This originally appeared on my blog at Bubblews http://www.bubblews.com/news/3257373-the-reluctant-writer
I’ve avoided writing the last few days. I felt like I had nothing of value to say. Do you ever feel like that? You avoid writing like the plague because you’re afraid of being met with a blank screen and a blinking cursor that mocks you as it ticks the seconds of your life away? I did have have a busy couple of days but let’s be honest, I’m even blow smoke up my own ass. Why do we make excuses? Let us just call a spade a spade: “I’m afraid of failing today.” The knowledge that if something unforeseeable were to happen to me today, the last thing people would remember me by would be this piece of crap I’m trying to pass off as a viable modestly written piece of nothingness to be shared without caution in to the vast blogosphere.

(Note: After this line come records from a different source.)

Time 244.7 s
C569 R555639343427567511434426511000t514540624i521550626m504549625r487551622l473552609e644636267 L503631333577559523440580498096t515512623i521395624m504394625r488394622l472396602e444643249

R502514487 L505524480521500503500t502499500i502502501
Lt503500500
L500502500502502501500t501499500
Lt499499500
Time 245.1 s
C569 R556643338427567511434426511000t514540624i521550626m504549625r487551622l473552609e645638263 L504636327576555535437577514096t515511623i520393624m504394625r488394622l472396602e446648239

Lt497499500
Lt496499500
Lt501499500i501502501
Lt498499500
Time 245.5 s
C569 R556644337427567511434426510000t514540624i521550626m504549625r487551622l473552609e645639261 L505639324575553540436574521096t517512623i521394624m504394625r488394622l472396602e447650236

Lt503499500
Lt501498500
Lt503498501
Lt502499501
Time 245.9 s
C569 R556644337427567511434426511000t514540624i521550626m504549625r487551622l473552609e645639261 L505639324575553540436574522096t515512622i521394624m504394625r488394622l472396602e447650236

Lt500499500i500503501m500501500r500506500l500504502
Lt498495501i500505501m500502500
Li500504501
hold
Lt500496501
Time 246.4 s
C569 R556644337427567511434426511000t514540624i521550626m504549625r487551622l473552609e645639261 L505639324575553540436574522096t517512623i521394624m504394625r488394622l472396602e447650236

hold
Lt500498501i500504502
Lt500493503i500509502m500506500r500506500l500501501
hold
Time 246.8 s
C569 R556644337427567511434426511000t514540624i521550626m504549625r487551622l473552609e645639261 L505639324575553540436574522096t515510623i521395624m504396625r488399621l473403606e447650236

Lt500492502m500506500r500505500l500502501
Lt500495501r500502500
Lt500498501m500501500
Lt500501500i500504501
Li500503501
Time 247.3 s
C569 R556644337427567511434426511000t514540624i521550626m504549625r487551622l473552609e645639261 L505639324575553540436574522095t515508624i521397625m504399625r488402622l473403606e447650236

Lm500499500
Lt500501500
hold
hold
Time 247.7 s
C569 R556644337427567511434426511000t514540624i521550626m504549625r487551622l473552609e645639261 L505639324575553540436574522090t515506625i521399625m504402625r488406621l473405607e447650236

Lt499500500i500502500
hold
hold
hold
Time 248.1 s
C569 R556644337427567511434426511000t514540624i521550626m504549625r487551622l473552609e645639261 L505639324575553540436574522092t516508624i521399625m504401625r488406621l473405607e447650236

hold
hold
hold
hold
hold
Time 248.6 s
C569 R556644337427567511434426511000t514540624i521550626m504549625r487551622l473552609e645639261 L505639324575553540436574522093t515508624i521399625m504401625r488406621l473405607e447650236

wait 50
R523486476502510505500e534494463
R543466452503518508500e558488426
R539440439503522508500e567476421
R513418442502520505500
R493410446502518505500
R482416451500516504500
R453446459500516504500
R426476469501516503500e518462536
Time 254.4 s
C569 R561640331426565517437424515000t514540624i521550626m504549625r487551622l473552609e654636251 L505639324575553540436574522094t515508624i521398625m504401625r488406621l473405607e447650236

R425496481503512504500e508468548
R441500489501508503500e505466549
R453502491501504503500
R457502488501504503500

What is this tiny fragment of self doubt that looms over some of us? Is it because I was formula fed rather than breast fed? Because of a lack of security and a solid foundation of confidence growing up? Or is it just plainly my ego surfacing to make me want to represent myself as a strong, intelligent woman? Could it be my weaker alter ego reminding me that I am indeed, “not a unique snow flake”?
I sometimes feel like there’s 2 or 3 different people inside my brain all vying for control over my thoughts and actions. One keeps me down with thoughts of fear and self loathing, one tells me I’m far better than I truly am and one just wants to play with my dogs and forget writing all together.
Maybe it’s fear. Fear of spilling some dark deeply hidden truth about ourselves that we want no one to know. Like it’s possible that some outside entity will force us into revealing some clandestine notion to our peers that would instantly make people hate us. Is it simply this trepidation or possibility that we will indeed reveal too much of ourselves to the outside world.
Whatever the reason may be, I need to take power away from my fears and simply write what I want, however I feel that day, whether it be upbeat, positive and funny or downright depressing and scary.
Do you go through these periods too?